Was There Always a Clear Dividing Line Between Fact and Fiction?
Knowing that biographers have, on occasion, exaggerated or embellished certain facts to provide color and captivate their audiences, why are James Frey's readers scandalized to discover that details about his life were manipulated and fabricated?
Because he told A Million Little Lies in the process. His text about drug addiction and alcohol abuse is categorically misrepresented.
But the dividing line between fact and fiction has not always been as clear as it seems to us today. “During all of the Middle Ages and perhaps even later,” says Jamie Fumo, an English professor at McGill University, “fact and fiction were pretty much blurred." Not until the later Middle Ages, She says, did the difference become evident. This was mainly because of a change in the "legalistic notion of ‘trouthe.’ "
In A Crisis of Truth: Literature and Law in Ricardian England, Richard Firth Green illustrates how, in the late fourteenth century, England experienced a shift from an oral to a literate tradition and a consequent upheaval in the way social relationships were understood. A professor of English at Ohio State University, Green notes that the complex Middle English word trouthe “denotes something much more like ‘loyalty’ and ‘good faith’ than the ‘facts of the case.’” He contends that these alterations in meaning were closely related to a rising emphasis on the written over the spoken word.
While there are signs that the distinction between fact and fiction arose in the fourteenth century, some scholars argue that it did not emerge in a form we would recognize until later.
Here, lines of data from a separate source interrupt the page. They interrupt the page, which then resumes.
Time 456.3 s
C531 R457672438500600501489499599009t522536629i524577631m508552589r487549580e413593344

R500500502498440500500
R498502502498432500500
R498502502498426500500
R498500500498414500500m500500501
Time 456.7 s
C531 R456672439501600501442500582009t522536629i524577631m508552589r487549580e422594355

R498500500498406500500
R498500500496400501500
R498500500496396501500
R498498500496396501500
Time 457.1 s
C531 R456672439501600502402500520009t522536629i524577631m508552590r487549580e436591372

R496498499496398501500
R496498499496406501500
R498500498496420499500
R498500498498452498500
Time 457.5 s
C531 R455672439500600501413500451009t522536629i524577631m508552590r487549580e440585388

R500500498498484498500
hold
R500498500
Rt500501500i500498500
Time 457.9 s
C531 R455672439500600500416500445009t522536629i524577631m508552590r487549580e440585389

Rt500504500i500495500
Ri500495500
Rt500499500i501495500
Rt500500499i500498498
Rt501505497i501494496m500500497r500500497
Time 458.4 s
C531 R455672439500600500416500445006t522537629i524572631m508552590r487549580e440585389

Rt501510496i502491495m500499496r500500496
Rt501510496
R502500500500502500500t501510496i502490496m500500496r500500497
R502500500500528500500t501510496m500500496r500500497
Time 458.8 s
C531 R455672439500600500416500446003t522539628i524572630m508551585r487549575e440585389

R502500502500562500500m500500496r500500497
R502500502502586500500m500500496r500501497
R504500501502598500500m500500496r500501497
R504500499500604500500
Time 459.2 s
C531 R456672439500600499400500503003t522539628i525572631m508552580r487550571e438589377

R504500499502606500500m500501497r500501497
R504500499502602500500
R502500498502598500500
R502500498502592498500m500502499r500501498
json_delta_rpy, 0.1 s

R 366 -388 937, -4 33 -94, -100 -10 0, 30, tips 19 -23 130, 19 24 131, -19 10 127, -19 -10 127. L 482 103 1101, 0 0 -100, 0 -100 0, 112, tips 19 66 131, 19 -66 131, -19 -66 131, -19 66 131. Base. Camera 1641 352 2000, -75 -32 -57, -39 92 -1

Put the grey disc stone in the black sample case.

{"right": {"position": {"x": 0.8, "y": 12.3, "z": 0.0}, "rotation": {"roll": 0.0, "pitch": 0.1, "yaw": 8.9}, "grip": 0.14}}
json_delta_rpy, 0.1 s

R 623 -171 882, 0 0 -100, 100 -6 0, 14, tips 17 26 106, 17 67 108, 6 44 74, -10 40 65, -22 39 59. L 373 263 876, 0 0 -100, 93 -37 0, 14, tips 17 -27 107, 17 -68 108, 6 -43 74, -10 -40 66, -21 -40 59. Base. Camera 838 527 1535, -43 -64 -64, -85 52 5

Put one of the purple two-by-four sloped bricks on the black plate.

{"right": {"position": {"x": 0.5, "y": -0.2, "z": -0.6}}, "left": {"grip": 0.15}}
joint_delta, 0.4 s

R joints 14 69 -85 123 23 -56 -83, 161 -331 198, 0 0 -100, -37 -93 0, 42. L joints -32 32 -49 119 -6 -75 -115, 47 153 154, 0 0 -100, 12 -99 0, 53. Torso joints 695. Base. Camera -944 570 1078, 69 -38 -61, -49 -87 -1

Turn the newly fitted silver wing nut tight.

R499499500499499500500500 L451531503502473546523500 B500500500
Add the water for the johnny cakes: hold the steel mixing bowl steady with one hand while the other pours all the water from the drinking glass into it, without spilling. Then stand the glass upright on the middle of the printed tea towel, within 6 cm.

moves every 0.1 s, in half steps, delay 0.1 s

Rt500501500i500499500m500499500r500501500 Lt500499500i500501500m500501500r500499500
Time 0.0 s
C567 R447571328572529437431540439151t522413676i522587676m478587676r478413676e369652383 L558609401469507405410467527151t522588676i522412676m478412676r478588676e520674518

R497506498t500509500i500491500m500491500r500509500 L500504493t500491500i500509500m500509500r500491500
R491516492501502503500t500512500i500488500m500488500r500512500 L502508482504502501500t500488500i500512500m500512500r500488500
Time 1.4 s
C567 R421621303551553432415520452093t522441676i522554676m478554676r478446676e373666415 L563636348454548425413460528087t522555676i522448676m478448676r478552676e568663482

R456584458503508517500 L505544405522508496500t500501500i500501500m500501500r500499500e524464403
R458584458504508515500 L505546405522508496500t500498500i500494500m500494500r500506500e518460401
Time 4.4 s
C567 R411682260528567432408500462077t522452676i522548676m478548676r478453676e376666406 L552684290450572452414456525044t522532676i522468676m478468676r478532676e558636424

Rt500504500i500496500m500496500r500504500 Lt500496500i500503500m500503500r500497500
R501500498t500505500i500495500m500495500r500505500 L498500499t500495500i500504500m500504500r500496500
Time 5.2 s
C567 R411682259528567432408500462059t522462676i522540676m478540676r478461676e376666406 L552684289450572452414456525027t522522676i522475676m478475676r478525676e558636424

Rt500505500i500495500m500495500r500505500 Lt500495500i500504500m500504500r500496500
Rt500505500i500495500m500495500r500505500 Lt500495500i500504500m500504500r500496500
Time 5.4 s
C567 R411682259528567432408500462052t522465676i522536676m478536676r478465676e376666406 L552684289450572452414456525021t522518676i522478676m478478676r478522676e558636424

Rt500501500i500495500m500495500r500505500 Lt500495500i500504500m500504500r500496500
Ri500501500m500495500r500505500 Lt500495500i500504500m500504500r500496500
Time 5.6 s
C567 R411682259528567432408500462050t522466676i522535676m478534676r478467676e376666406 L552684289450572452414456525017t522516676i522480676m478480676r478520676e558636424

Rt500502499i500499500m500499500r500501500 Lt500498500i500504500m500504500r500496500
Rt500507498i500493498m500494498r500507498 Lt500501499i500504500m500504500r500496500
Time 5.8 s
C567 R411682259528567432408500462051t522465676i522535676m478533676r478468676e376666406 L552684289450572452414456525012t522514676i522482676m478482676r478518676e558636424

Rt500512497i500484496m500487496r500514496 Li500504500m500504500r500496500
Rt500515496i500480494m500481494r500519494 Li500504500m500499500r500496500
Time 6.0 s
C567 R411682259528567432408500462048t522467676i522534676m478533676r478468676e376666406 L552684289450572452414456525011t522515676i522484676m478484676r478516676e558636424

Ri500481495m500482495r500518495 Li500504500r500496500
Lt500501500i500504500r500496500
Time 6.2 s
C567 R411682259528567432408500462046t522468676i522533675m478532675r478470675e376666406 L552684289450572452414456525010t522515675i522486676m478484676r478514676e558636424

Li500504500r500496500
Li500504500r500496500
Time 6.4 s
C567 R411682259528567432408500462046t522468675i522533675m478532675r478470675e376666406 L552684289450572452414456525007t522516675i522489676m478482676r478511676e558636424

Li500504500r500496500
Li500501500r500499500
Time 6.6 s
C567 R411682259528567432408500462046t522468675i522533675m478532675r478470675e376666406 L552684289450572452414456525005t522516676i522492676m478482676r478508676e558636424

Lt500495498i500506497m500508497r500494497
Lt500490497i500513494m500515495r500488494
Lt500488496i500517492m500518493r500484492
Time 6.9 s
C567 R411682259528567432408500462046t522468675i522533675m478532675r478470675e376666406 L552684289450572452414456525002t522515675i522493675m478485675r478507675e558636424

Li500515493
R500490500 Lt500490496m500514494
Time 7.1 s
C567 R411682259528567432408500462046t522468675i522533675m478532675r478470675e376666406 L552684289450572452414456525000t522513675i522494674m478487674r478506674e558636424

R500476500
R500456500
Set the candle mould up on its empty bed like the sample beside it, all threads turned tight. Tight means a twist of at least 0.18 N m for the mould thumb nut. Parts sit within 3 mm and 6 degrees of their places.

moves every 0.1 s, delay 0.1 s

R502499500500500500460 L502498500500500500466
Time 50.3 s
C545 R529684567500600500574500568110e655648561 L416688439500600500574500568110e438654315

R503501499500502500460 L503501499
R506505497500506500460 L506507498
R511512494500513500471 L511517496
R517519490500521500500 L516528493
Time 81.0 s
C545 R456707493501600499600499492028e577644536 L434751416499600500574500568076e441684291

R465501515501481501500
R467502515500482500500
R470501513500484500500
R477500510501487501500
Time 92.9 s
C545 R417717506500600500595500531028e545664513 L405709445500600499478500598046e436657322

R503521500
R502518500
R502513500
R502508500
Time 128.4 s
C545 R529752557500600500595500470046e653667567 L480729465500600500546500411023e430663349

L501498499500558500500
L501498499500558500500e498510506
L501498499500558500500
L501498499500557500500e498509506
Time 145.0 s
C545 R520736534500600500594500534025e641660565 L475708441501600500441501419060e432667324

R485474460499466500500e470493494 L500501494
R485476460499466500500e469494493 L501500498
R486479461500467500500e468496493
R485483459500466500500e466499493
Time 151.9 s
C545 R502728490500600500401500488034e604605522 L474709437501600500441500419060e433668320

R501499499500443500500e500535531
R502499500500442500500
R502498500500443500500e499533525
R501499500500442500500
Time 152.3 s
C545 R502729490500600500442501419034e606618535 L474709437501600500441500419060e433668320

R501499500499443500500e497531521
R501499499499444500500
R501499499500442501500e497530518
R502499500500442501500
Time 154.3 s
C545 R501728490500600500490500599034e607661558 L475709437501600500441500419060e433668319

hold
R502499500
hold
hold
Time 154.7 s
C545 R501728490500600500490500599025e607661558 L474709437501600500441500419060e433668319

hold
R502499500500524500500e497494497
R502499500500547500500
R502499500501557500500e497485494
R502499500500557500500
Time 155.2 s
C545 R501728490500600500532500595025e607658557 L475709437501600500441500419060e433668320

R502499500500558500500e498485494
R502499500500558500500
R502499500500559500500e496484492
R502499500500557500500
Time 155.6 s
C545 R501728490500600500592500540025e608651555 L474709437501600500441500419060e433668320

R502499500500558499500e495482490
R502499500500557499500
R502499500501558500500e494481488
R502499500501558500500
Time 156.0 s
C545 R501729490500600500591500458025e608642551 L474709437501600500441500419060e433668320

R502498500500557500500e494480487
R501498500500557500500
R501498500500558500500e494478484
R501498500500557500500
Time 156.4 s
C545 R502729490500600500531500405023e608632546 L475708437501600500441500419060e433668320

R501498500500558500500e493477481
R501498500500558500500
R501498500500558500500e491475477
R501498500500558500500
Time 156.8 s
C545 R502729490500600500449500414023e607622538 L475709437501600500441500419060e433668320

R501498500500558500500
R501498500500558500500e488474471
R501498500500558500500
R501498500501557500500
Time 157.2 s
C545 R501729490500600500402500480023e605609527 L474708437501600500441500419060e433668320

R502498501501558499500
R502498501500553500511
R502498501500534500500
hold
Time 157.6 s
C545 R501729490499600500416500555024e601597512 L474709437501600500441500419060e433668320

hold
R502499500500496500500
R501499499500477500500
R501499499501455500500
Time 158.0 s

McGill Professor Yael Halevi-Wise contends that it was not until the Enlightenment that the change took place. “During the Renaissance, there were intellectual debates regarding the nature of fiction,” Halevi-Wise says, “and of course Descartes' Scientific Method introduced a way of testing facts rather than relying on fiction." But all of these "major cultural distinctions" took centuries to coalesce.
By the seventeenth century, the distinction was firmly in place, as is suggested in the observation by English philosopher Francis Bacon that “Truth is so hard to tell, it sometimes needs fiction to make it plausible.”